Saturday, February 07, 2009

Duplicitous protectionism

The Groundhog is supposed to be the harbinger of spring. Once the groundhog is sighted on Groundhog Day people rejoice, since spring is round the corner and the dreary winter is almost over. Likewise, in case of a forest fire, the rhino is rumored to run out of the forest as though its own tail were on fire, and this sort of gives a cue to other animals to grab their coats and run! Then again, before Mt. Vesuvius erupted incinerating Pompeii, the legend goes that dogs all over the town howled, and acted crazy. Precursors, forebears, harbingers, whatever.

You might wonder why I am saying these things. Because I feel that we should have read the signs long ago. Remember how Mumbai and Maharashtra was held to ransom a few months back on the whole North Indian v/s Maharashtrian story? Well, now, with the global economic meltdown, British are out on the streets protesting and urging the government to provide them with right of way when it comes to jobs in their own country. Now, the US House wants to ban American companies that employ people on H1B visas. The bailout has fine print that reads - 'Buy American'. Why? because they want food cooked by the family to be eaten by family first before being given to the poor. Curb internal unemployment. Encourage indigenous industry first and prevent internal enterprise from being devoured by cheaper Eastern-world substitutes. Are they right? Who knows? One may argue that American tax payers' money had better be used to encourage American industry. But this argument never surfaced when the world was busy buying American debt. People call this 'Protectionist policies' when they are the victims. But the same people call this phenomenon 'protection of self interests' while they act as the enforcers of such policies. Duplicity? Indeed..............

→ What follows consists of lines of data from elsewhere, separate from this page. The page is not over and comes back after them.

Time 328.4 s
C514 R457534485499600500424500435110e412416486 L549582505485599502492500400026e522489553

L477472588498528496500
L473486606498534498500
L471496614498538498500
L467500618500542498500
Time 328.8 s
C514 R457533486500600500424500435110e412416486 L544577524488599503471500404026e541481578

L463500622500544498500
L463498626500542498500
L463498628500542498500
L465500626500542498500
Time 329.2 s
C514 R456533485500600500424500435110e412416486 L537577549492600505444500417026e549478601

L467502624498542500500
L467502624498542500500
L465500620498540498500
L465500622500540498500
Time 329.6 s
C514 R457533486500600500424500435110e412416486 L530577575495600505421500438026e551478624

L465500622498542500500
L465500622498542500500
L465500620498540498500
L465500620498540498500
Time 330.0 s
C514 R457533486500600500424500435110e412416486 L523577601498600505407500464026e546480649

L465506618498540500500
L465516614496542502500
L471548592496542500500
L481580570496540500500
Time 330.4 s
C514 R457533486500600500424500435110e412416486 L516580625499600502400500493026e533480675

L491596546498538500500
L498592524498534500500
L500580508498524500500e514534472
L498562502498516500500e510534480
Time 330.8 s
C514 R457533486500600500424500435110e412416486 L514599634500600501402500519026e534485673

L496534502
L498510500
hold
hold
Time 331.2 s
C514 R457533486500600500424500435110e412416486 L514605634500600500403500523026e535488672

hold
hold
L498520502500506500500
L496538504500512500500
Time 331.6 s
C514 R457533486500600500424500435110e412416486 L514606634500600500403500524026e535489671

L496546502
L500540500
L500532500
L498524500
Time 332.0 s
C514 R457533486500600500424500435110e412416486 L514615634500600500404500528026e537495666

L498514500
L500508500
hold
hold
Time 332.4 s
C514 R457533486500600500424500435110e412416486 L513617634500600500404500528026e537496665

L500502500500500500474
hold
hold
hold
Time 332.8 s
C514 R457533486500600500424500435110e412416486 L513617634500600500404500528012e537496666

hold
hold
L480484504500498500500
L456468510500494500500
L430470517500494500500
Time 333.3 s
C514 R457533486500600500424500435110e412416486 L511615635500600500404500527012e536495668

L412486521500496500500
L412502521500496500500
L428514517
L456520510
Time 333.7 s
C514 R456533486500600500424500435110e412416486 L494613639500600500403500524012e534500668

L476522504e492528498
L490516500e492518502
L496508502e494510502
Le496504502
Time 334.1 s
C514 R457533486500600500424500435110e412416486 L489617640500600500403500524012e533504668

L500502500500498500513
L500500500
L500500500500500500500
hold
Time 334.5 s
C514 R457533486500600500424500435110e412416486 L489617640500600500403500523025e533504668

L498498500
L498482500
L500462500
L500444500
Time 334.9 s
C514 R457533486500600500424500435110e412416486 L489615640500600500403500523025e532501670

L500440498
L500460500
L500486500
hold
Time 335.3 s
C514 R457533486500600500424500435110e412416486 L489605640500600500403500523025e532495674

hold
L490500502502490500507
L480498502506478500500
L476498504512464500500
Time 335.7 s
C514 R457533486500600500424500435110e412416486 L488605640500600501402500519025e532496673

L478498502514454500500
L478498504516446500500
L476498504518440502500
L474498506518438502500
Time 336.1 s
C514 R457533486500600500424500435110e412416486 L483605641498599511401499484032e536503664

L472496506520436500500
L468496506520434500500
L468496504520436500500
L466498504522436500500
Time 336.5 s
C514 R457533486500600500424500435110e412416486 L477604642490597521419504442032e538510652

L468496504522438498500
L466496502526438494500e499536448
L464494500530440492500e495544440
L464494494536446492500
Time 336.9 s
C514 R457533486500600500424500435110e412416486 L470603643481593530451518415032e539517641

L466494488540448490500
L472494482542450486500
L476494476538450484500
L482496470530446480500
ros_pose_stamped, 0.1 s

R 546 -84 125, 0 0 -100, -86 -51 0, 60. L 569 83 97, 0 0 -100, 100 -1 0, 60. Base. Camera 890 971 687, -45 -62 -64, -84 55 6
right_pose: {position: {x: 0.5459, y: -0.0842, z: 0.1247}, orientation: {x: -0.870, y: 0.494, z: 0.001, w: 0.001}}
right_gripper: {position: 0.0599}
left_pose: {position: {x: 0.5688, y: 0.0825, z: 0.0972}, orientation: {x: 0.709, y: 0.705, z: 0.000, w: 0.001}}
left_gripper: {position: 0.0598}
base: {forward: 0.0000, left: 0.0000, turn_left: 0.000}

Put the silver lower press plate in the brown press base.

Parallels exist everywhere. It is up to the informed, aware individuals to decide which way to go. Why not let the market decide which way to go, since history has proven time and time again that markets are by and far the most righteous, and fair entities in the game called life. Let the markets decide whether to 'buy American'. Let 'American' be competent enough to compete on the world stage unaided. Let the market decide whether a Jha or a Jadhav gets an opportunity. Let each compete on merit. This is the only way we can achieve overall development of our core competence.

1 comment:

Anonymous said...

Be realistic! Markets have never been free. They always have been subject to explicit and implicit control. And as long as we are divided by geographical, political, linguistic ... I can go on ... boundaries, these will exist. Americans will do what is best suited for them. We should do what is best suited for us.